- Written by Zeinab Mohamed Salih
- Letters from Africa series, Sudan
As a reporter, I'm not supposed to cry during interviews, but I've been crying a lot lately.
Before December, when I went on a reporting trip from my home in Omdurman, a Sudanese city across the river from the capital Khartoum, all I could see out the window was people transporting the bodies of their loved ones in cars. shoulder.
It was too dangerous to go to a proper cemetery, so they were looking for a space along the road where they could bury the bodies.
The civilians who died, many from bullets and shells, were collateral damage in a war that had begun just a year earlier. Two powerful Sudanese military leaders are at odds over the country's political future after seizing power in a coup in 2021.
I lost many friends and acquaintances.
The hustle and bustle of my close-knit working-class neighborhood has been replaced by silence, with military planes presaging airstrikes as the military targets areas held by fighters from the rival militia Rapid Support Forces (RSF). The sound was occasionally interrupted. group.
People will run from their homes for fear of being attacked.
I remember that on April 15th last year, my fellow journalists and I were looking forward to breaking the Ramadan fast in the evening. I then planned to reunite with a childhood friend I had lost for a long time.

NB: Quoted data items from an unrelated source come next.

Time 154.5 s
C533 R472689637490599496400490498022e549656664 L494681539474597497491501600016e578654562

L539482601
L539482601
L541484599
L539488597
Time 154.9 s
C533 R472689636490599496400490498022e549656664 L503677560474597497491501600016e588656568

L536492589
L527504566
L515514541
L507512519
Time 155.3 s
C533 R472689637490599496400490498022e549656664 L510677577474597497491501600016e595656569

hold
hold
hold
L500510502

We never met and still don't. He left the country, but I stayed.
That morning, I started seeing social media posts about RSF attacks near the city and started to feel anxious. Then I read about a crash at an international airport. Still, I thought the violence would end.
But when a third friend posted that there was fighting at the presidential palace, I knew this was a war.

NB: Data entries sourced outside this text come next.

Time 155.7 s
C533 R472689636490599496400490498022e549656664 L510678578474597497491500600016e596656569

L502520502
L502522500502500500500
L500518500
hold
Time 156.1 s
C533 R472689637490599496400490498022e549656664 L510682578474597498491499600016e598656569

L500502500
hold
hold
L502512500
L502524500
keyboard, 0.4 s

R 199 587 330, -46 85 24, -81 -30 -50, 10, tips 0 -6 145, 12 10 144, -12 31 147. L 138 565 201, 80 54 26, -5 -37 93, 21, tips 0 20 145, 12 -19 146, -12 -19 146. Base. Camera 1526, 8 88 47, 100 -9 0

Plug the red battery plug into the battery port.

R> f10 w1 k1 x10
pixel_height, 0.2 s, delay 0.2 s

While many others decided to leave the city, my family and I stayed put. We were hopeful that the war would end soon, believing that the international community might step in to stop this madness, but the suffering of the Sudanese people was apparently ignored.
Residents feared not only urban fighting but also armed groups coming to loot from both sides. They stripped the house and took everything from cars to spoons.

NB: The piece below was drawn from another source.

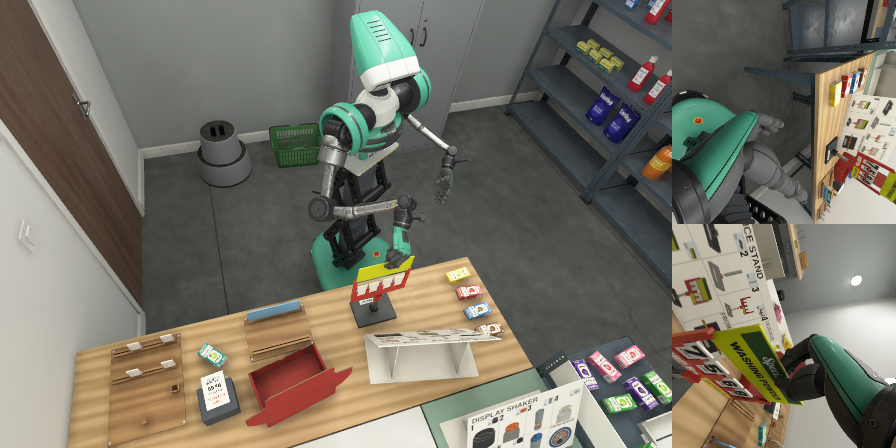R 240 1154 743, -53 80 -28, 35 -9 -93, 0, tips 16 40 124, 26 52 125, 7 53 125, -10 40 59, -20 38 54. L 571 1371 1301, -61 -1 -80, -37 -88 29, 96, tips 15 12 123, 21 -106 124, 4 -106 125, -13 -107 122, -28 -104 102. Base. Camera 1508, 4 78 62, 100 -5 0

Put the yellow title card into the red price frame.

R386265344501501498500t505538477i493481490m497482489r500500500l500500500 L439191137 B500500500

I'm back in Omdurman, but I can't get home. We received reports of even doors and windows being torn off and taken away.
As the conflict dragged on, little aid reached the city and people began to look thin and pale due to lack of food and drink. The only small market in my neighborhood was bombed by airstrikes as the military tried to wipe out the RSF.
The remaining hospitals were treating only war-wounded people, and those with other symptoms were not being seen. My diabetic grandmother died without receiving treatment.
I also became very ill from lack of food.
The only functioning clinic was 30 minutes walk away.
My cousin accompanied me, but we had to stop in the shade every two minutes as it drained our energy.
One doctor on duty prescribed medication for me. Thanks to a friend in Europe, I managed to get some medicine.
The situation has worsened in Omdurman and Khartoum, but the worst-affected region is western Darfur, where the conflict has taken on an ethnic dimension.
I came here more than three months ago to report on what was happening in response to last year's mass killings in cities such as Juneina, the capital of West Darfur state.
The United Nations said more than 10,000 people were killed in the city in two massacres.
People have told me about ethnically targeted murders and sexual violence. They remain traumatized months later.
Everyone cries when they hear about their experiences. I also couldn't hold back my tears and had trouble sleeping.
My night was also disturbed on a trip to Fasher, the capital of North Darfur state, as airstrikes hit the city at night, shaking everything and waking everyone up.
We've been trying to tell our story, but it feels like the world is turning a blind eye. International attention has focused on Gaza, but previously on Ukraine.
The international community must intervene to put pressure on both countries and their regional supporters to stop this war. Without pressure, there is no end in sight.
It is heartbreaking to see my country fall apart, and I risk making the situation even worse by arming ordinary people from both sides.